There's really just one criteria to apply, when judging whether or not an engineering environment has improved the life of engineers.
Does the environment do a better job of helping programmers create what they want to create? Their desire might be: a particular hand-crafted interface to a special set of functionality; or it might be a difficult-to-visualize network protocol; or it might be a simulation and visualization of something running within a machine, such as software or hardware.
But the criteria of success should be the same. Does the environment move programmers towards a situation, even a very domain-specific situation, where the manner in which they think about and evaluate success is now better served than the technical means to achieve technical ends? Are they now better able to "make the thing" as they conceive and feel it, with fewer implementation requirements?
If not, we are simply building environments out of technical necessity. We are not moving programmers towards a better future.
Some good examples can be found occasionally among domain-specific languages; others among special-purpose interfaces. When good, they are the result of a high sensitivity to the considerations and desired outcomes of people.
So, say one makes a precise statement about the desired behavior of a program, a repair, a new feature, a new program. This is of course an iterative process.
Let's imagine that the final effort devoted making the desiderata precise is D. That includes time interacting with the system that demands an exact operational description, and time to evaluate whether the now-visible result is the desired result.
Everything else is unrelated technical time, or U. This is not to denigrate it.

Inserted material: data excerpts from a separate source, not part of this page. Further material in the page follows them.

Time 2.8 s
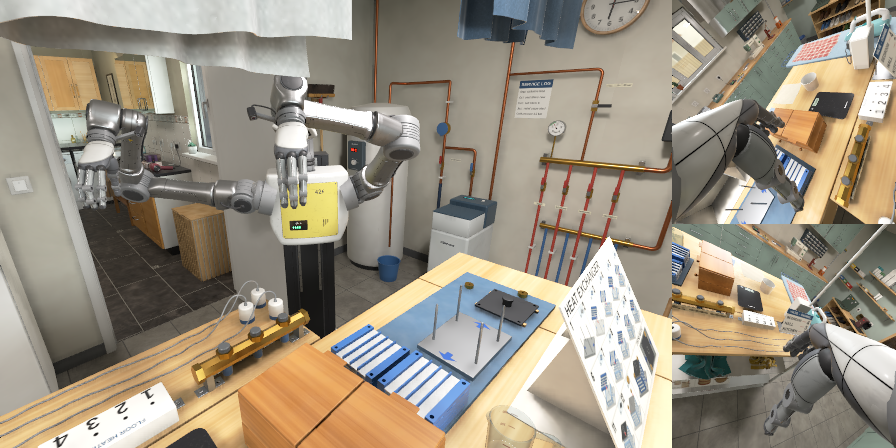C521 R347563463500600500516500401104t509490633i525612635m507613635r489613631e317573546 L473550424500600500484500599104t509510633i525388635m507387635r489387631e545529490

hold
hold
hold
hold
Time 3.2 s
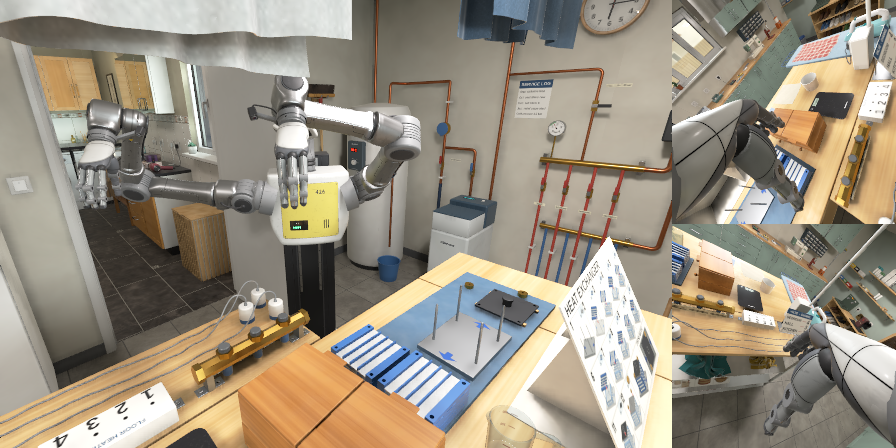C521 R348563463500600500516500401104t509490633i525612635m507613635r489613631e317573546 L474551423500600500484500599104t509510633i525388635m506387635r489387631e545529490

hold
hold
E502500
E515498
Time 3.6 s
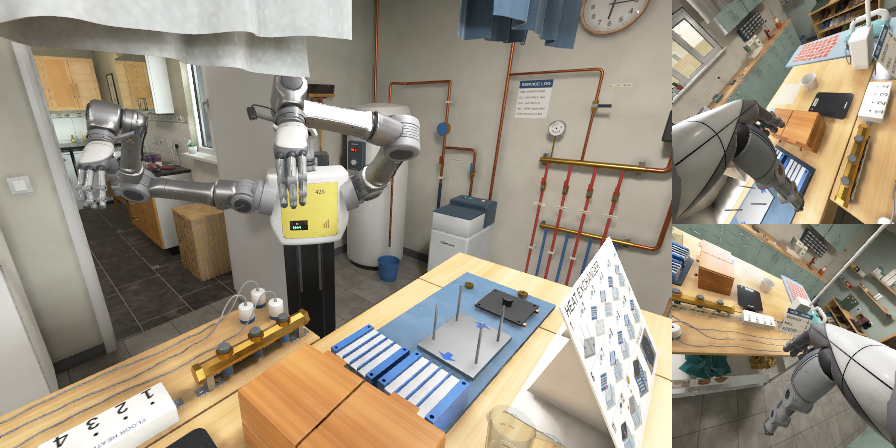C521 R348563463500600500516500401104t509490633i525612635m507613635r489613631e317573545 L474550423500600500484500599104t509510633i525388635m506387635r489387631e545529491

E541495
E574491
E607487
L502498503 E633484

Only to measure the impression of the effort needed to express D.
The ease (E) of using the programming language or environment for the implementation of that particular story or feature, can be characterized as a ration of two measurable impressions:
E = D / U
Obviously it takes a great deal of work, research, and sensitivity, to make U smaller.

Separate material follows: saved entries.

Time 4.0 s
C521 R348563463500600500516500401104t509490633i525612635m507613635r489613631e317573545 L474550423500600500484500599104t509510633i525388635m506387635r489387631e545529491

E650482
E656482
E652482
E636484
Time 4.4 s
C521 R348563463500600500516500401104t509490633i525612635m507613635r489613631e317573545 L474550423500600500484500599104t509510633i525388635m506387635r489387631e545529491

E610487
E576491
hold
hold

But I rarely see a drop in U, in general-purpose programming languages or integrated development environments. These tools, whose job should be to ease the expression of thought, almost never improves the overall E of programmers. They're instead a bag of replacement techniques that contribute to U, with endless renaming of nearly-equivalent logical concepts, with endless unexamined consequential logical complications ... all with nearly no impact on E. Unfortunately, these new general-purpose environments and languages are tenaciously promoted -- and so another generation of programmers is trapped and unserved.
I don't think this situation is irresolvable. But it cannot be resolved by people who are unaware of this basic issue.

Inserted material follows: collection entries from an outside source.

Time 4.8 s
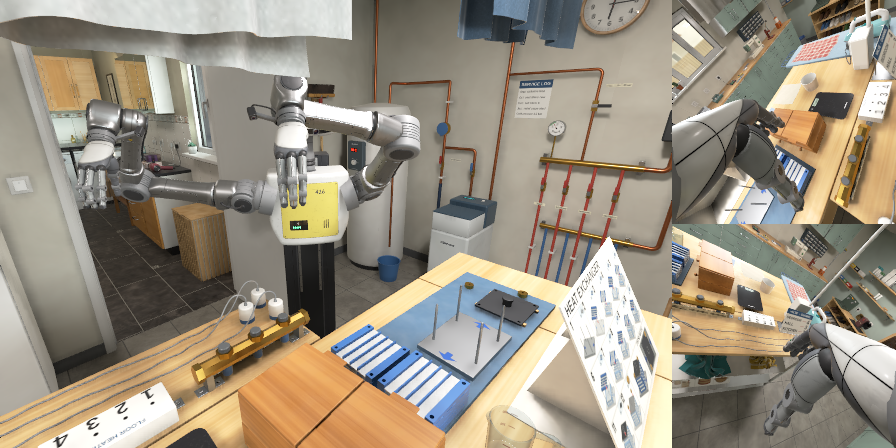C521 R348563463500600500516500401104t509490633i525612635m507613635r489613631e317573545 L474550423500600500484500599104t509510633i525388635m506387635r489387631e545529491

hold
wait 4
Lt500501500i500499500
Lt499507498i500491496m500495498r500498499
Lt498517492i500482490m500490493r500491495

Clearly this is just a first-order definition of factors, not yet sufficient for experimental confirmation. For example, when constructing an experiment we would need to eliminate experience and facility with particular notational or symbolic conventions, as best as we can, and carefully evaluate what was left. We would also need to isolate motivational factors: for example, being sure that subjects are producing what they want to produce, not simply achieving some goal provided by the investigator. We need to, as best as we can account for, provide homologous situations, so that we can use concomitant variation, to adjust the major variables under investigation: the denotation of machine operations and the mind-internal semantic agreements.